Das Satire-Magazin Charlie Hebdo steht wegen mehrerer Flüchtlings-Cartoons in der Kritik. Dem Magazin wird „Geschmacklosigkeit“ vorgeworfen. Doch Charlie Hebdo hält in den Karikaturen Europa ein Spiegel vors Gesicht und prangert die Heuchelei des Westens an.

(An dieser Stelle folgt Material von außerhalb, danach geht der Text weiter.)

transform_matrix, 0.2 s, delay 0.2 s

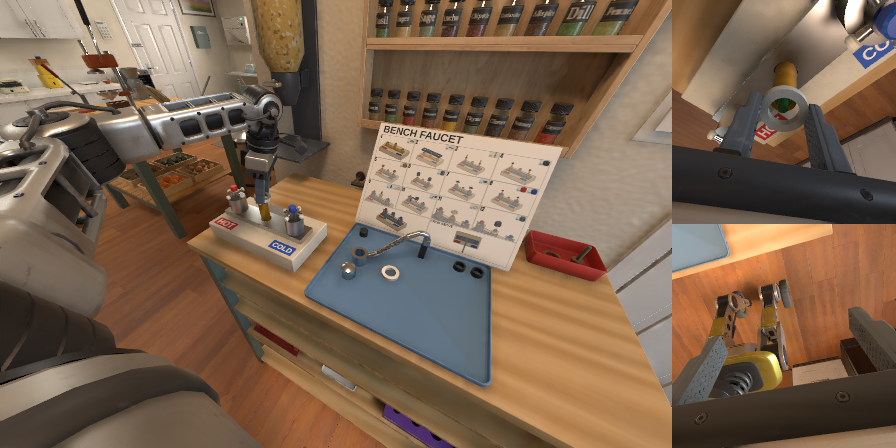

Ironischerweise deckt sich diese Haltung von Charlie Hebdo mit den Ansichten des türkischen Staats-Chefs Recep Tayyip Erdoğan.
(Deutsch Türkische Nachrichten 16.09.15: „Flüchtlinge: Was Erdoğan und Charlie Hebdo gemeinsam haben“)

Und sie übersetzen die Botschaft der Cartoons so:

Charlie Hebdo will mit den Cartoons der europäischen Flüchtlings-Politik und schlussendlich die Gleichgültigkeit der Eliten gegenüber dem Schicksal der Flüchtlinge deutlich machen. Das Satire-Magazin übt mit den Karikaturen massive Kritik am Westen, der für das Leid der Flüchtlinge verantwortlich ist, und hält diesem einen Spiegel vors Gesicht.
(ibid.)

Zum Schluss fragen die DTN nach dem Verbleib der vielen Moralapostel. Es seien eben nicht nur die vielen rechtsradikalen Randgruppen, die sich schäbig verhielten, sondern die honorigen Politiker, die im Wahlkampf von Vielfalt, Menschenrechten und Solidarität parlieren.


Jetzt treibt’s Blüten: „Deutschlandfunk“ zensiert Karikaturen

Der Deutschlandfunk wählt für die Berichterstattung das oben schon bekannte Strickmuster: Den Inhalt der Karikaturen nacherzählen, auf die Diskussion verweisen, Tweets zitieren. Abweichend von anderen Medien aber habe sich die Redaktion des Deutschlandfunks entschieden, die Karikaturen nicht zu zeigen und verlinkt dazu auf diese (sich jedoch auf das ursprüngliche Foto) beziehende Begründung.